From: Tim McCaffrey on 1 Apr 2010 18:40 In article <It7tn.4459$iL1.992(a)newsfe24.iad>, rbmyersusa(a)gmail.com says... > >Morten Reistad wrote: > > >> Now, can we attack this from a simpler perspective; can we make >> the L2-memory interaction more intelligent? Like actually make >> a paging system for it? Paging revolutionised the disk-memory >> systems, remember? > >I think this suggestion is equivalent to putting "main memory" on the >chip and treating what once was main memory like a disk drive.
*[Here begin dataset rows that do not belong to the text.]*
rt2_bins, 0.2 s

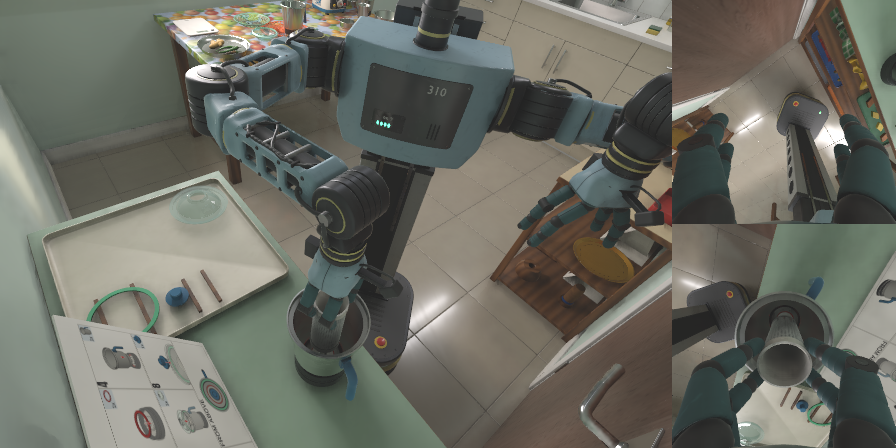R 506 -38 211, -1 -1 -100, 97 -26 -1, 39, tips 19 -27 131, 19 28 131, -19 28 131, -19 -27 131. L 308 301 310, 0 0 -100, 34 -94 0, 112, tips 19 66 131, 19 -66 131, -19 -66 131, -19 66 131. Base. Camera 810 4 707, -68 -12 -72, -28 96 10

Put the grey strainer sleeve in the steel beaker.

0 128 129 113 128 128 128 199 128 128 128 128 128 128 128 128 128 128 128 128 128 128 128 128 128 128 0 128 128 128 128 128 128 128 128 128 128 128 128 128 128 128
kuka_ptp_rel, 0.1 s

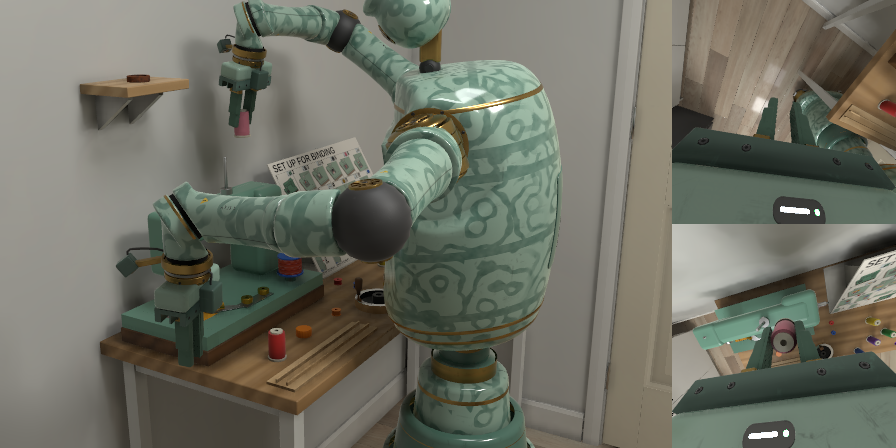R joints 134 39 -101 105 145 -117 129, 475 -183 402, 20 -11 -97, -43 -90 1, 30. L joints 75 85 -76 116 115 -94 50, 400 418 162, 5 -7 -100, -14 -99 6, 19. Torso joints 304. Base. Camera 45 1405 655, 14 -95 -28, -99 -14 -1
One can >imagine inheriting all the wisdom and benefits of disk caching. > >I'm guessing that stacked 3-D chips could play a big role here. That >technology will first appear only in uber-expensive computers, but, like >every other technology, it will eventually find its way into the hands >of mortals. Graphical virtual reality applications will drive it, if >nothing else will. > >> In therms of network switchs; the performance of 10G switches >> is pretty impressive, but there is some latency reaching the >> 10G card over whatver IO bus is used. Direct CPU attached 10G >> links anyone? > >This is the kind of thinking the taxpayers should be spending more of >their hard-earned dollars on--not just more of the same. > The PCIe 2.0 links on the Clarkdale chips runs at 5G. You could interconnect CPUs with a Non-Transparent bridge. - Tim
From: MitchAlsup on 1 Apr 2010 22:49
On Apr 1, 5:40 pm, timcaff...(a)aol.com (Tim McCaffrey) wrote: > The PCIe 2.0 links on the Clarkdale chips runs at 5G. Any how many dozen meters can these wires run? Mitch |